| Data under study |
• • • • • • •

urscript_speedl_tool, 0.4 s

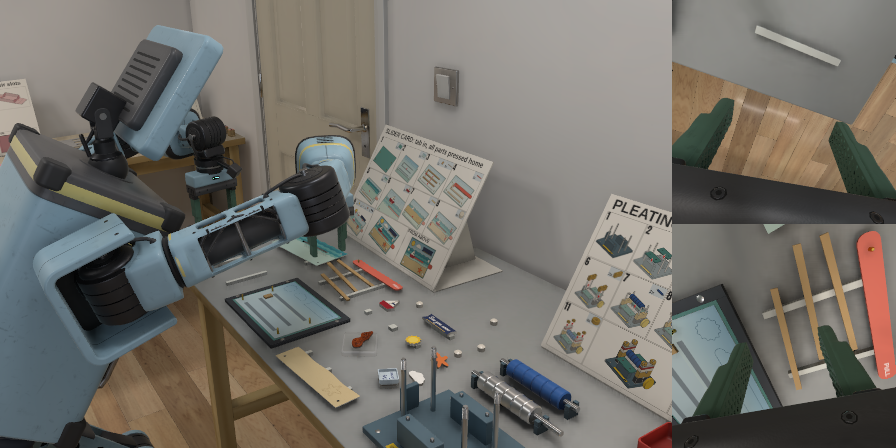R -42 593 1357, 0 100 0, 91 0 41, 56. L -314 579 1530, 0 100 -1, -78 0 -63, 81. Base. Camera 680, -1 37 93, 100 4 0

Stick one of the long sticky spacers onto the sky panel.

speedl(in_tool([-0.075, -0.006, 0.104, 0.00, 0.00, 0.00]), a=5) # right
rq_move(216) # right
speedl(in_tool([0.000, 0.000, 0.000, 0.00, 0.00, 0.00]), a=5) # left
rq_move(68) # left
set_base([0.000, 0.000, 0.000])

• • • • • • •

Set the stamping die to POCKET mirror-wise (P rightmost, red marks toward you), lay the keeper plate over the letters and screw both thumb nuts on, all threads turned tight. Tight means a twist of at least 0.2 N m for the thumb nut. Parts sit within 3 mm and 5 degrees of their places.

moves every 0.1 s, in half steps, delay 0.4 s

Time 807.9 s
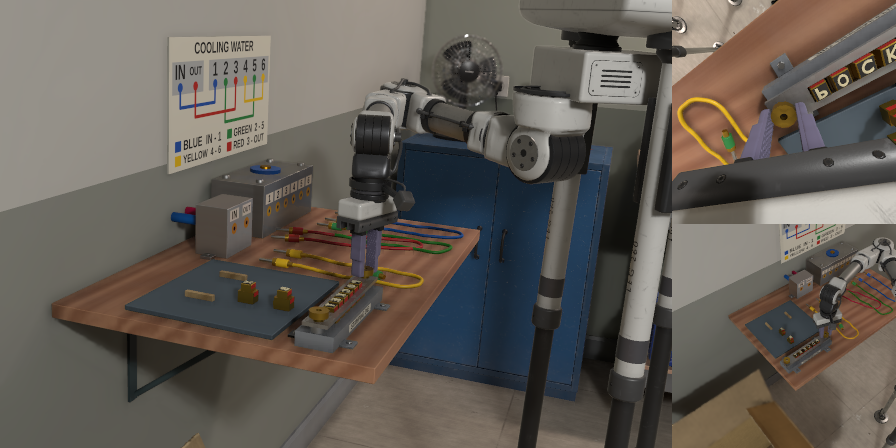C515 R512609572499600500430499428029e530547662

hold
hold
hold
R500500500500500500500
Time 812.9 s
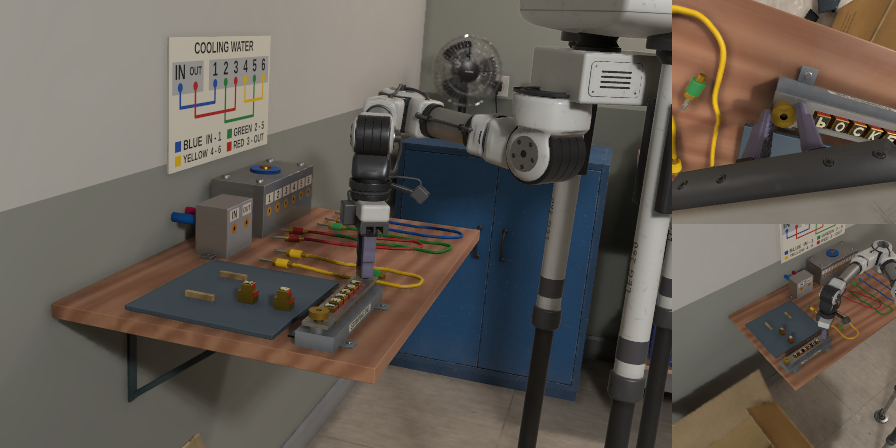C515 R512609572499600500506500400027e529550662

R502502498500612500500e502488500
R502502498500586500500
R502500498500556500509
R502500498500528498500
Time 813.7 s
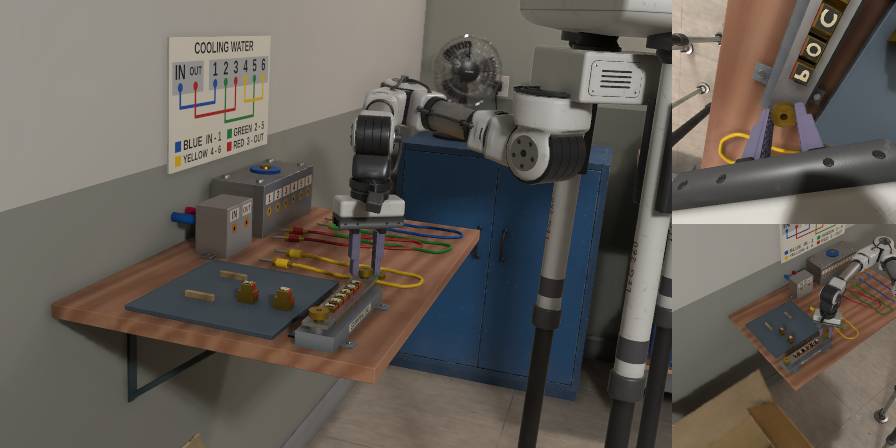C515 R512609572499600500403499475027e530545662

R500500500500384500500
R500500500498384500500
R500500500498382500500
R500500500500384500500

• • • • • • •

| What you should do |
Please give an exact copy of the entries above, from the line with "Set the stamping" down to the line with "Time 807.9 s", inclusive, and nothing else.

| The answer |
Set the stamping die to POCKET mirror-wise (P rightmost, red marks toward you), lay the keeper plate over the letters and screw both thumb nuts on, all threads turned tight. Tight means a twist of at least 0.2 N m for the thumb nut. Parts sit within 3 mm and 5 degrees of their places.

moves every 0.1 s, in half steps, delay 0.4 s

Time 807.9 s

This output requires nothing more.